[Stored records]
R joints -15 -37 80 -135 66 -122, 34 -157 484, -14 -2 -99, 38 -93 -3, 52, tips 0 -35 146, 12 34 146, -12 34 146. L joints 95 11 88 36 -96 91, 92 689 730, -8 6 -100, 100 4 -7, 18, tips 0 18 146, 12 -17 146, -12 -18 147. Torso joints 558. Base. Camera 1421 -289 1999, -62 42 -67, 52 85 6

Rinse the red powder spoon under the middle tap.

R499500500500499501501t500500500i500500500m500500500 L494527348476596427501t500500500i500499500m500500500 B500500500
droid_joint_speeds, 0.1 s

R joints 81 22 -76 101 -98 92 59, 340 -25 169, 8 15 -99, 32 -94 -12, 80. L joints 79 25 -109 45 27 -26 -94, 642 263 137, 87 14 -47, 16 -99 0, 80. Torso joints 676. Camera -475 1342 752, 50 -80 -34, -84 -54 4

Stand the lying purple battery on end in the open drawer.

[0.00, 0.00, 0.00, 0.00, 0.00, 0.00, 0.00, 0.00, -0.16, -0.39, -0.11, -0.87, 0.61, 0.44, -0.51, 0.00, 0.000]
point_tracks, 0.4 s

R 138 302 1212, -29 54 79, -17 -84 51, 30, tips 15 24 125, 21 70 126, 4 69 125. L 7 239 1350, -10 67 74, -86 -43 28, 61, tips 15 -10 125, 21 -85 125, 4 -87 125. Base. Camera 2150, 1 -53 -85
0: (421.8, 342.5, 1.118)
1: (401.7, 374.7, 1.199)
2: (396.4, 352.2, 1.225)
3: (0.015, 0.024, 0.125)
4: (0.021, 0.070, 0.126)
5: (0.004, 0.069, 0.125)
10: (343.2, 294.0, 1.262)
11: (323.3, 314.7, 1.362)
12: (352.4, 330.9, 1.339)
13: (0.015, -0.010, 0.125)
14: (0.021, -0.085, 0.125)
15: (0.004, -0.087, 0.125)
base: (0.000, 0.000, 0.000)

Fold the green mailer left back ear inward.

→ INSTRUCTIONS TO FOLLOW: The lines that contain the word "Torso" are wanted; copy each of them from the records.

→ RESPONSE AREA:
R joints -15 -37 80 -135 66 -122, 34 -157 484, -14 -2 -99, 38 -93 -3, 52, tips 0 -35 146, 12 34 146, -12 34 146. L joints 95 11 88 36 -96 91, 92 689 730, -8 6 -100, 100 4 -7, 18, tips 0 18 146, 12 -17 146, -12 -18 147. Torso joints 558. Base. Camera 1421 -289 1999, -62 42 -67, 52 85 6
R joints 81 22 -76 101 -98 92 59, 340 -25 169, 8 15 -99, 32 -94 -12, 80. L joints 79 25 -109 45 27 -26 -94, 642 263 137, 87 14 -47, 16 -99 0, 80. Torso joints 676. Camera -475 1342 752, 50 -80 -34, -84 -54 4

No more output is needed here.